Transcript
Karena
Hello everyone, and welcome back to Market Insights, a series where we delve into interesting topics affecting equity markets. Today I have Cornelius and Jock with me. Thank you guys for being here today. So, let’s kick it off. So, we saw a strong US earnings season with almost 80% of companies beating their estimates. Could we maybe unpack that and spend some time looking into these results.
Cornelius
Is the number north of 80% is the strongest we’ve seen since 2021? The aggregate earnings growth came in just above 12%. And information technology as a sector led the way, with more than 90% of companies beating earnings estimates. All the big tech companies delivered very robust results with Microsoft, Apple, alphabet, Amazon, everyone reporting very strong results and giving positive outlook statements.
Some of the shares were rewarded with share price moves up 8%. Amazon got clapped a bit because cloud growth came in weaker than the market wanted, but still very strong results. If you think about the extent of the earnings beat just over 8% earnings surprise, which means the earnings came 8% ahead of consensus. That is in line with the five-year average.
It’s custom for US companies estimates to come in high at the start of the year, then get downgraded then the companies come in and beat, quite comfortably. So, 8% isn’t something new. Interestingly, we saw consumer discretionary as a sector beating by 14% in aggregate, which shows that the US consumer is in a much better space than people expected.
And we can also see if we look at the amount of references to recession that completely dropped off the normal levels, where everyone was quite nervous in, Q1 reporting season, just, of the Liberation Day. Almost a quarter of companies spoke about the recession this time around, six sectors there were no companies actually mentioning recession.
If we think about the guidance that the companies provided, more than 60% of the companies issued positive guidance which means the earnings that they’re guiding the market, is ahead of what consensus is pencilling at the moment and there you have a mixed bag, industrial companies are actually issuing strong guidance as well as healthcare. And then by far the most positive mix is information technology.
Karena
Brilliant, thank you for that colour. That was really informative. So we’ve seen really strong earnings growth and guidance coming out of the infotech sector, but that’s not something new is it Jacques?
Jacques
No. So taking a bit of a step back following the earnings recession that the Mag7 companies went through in 2022 with the pullback in spending, we’ve seen very strong growth delivered by the mag7 over that period and using 2024 as a base we can see that they’ve delivered more than 30% upgrade to earnings of both 2025 and 2026 calendar years, which is opposite to what we’ve seen from the S&P 493, where they’ve had between 5 to 10% downgrades in their earnings.
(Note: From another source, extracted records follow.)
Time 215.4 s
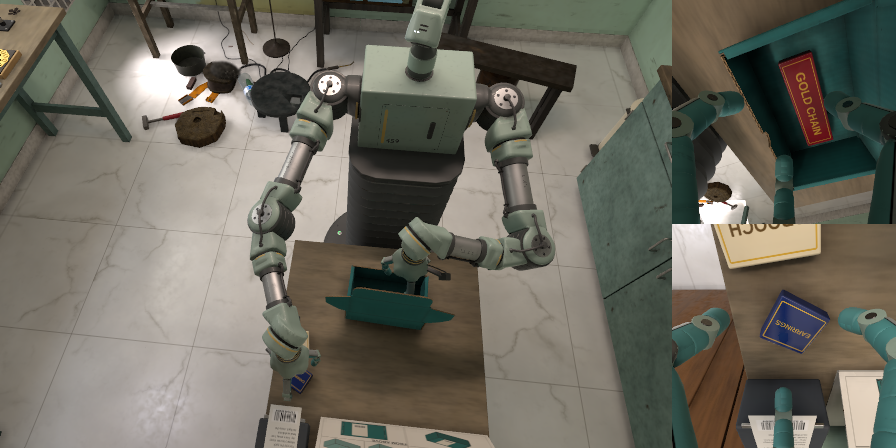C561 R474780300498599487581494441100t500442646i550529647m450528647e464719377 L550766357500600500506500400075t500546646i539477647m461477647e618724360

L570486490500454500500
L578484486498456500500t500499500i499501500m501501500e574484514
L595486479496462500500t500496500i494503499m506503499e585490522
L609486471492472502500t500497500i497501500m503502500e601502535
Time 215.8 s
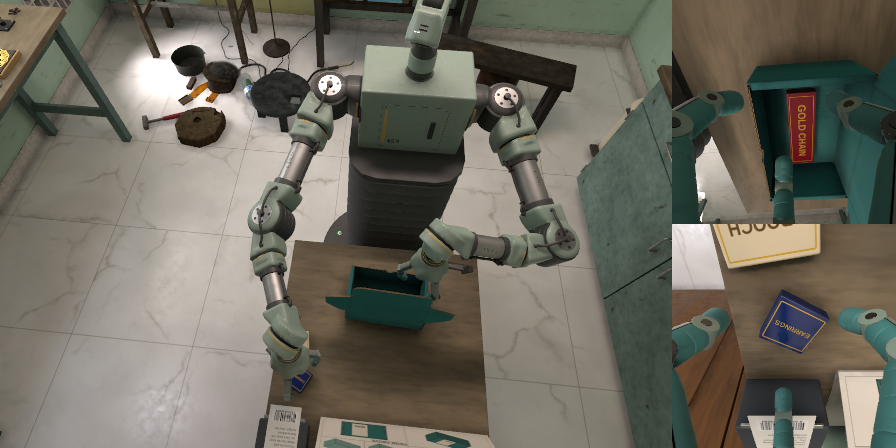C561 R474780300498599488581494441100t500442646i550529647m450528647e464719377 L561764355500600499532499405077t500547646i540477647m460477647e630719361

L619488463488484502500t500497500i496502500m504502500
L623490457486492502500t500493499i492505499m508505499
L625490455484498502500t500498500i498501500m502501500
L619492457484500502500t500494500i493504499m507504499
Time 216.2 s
So, looking at the total shareholder returns for the year, very similar to last year where it’s been driven predominantly by the Magnificent Seven, which roughly falls within information technology and communication, and again driven by the superior earnings growth posted by those businesses. Four of the sectors actually posted negative earnings growth while benefiting from a rerating that’s driven the total shareholder return.
Karena
Brilliant, thank you Jacques. Please feel free to join us for our next session, where we’ll unpack the information technology sector in a bit more detail. Thanks so much.